I say "only" in the sense of "not drastically lower". One-tenth of very very bright is still very very bright. So no, you're not going to be able to see other stars through a red giant. Staring directly at such a star - if you should ever find yourself exploring a distant star system - is a stupid as staring directly at the sun. You is gonna go blind.

Does an object really have colour if it's so bright that you can't look at it... wait, is this some sort of zen ? Can we solve this through meditation and contemplation of the oneness of all things ?

Answer : no.
Anyway, as I said, knowing a star's temperature, it's possible to calculate its "true" colour, or vice-versa. But this is nearly useless since whatever we're supposed to be using to view this blindingly-powerful star will need some kind of filter, which will also change the perceived colour. And then there are temperature variations which will cause strong deviations from the average, which makes calculating the predicted colour very much harder. Never mind that stars don't -  in practise - follow the predicted temperature-colour correlation all that well, or that technically it is not at all straightforward to convert a star's brightness into a format the 3D modelling software can understand, or that getting a camera setting where both planetary and stellar surface features are visible* is not at all simple.
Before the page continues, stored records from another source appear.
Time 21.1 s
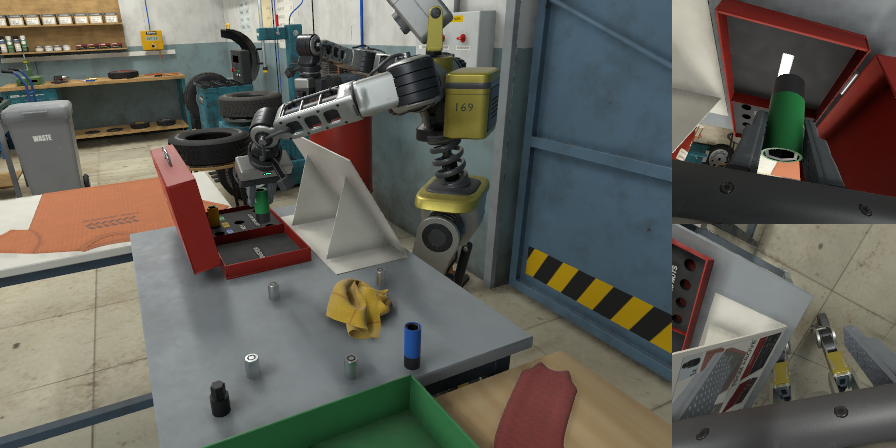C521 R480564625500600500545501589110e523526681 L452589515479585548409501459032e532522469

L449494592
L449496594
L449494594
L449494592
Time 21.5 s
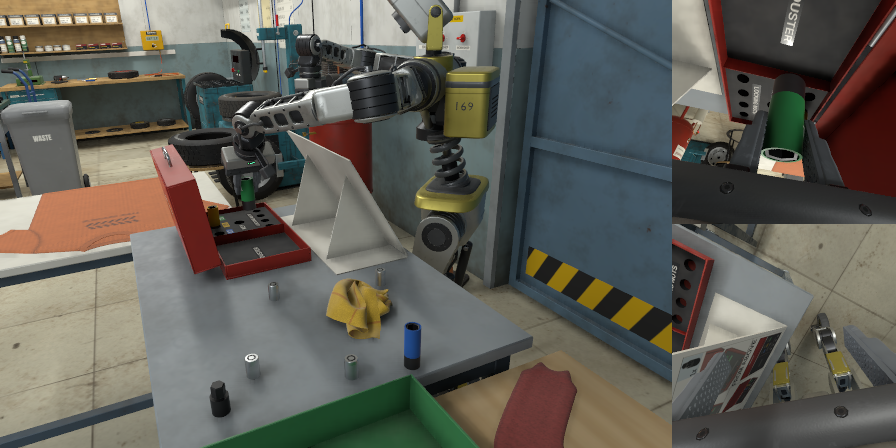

* CGI buffs will notice that I put a little backlighting on the planets, which is not realistic in space. However I wanted the audience to be able to see clear differences in the planets and not just slightly different silhouettes, and this seemed like a good approach.

Basically, there are two solutions : 1) Spend weeks, if not months or years, doing a proper analysis of stellar atmospheres; 2) Make it up.

I went for option 2. It's enough to know that cooler stars look red and hotter stars look blue. Even the most expert viewers will have a tough time saying whether each star has the correct colour, because of the arbitrary, unknown filter choice of the visualisation. So there's really just no point at all in option 1, or even calculating the average colours in a simple way based on temperature. What I've gone for, then, is something which depicts the size of the stars as accurately as is possible, but rendered in such a way as to look engaging for the viewer.

Finally, obtaining the figures. This was done by searching a variety of sources, usually starting with Wikipedia. Estimates in some cases (especially for luminosities and masses) varied considerably for each star, so for these I chose the most common value. Where available figures were limited, I opted for reputable astronomy sites (especially Universe Today and Bad Astronomy) over Wiki every time.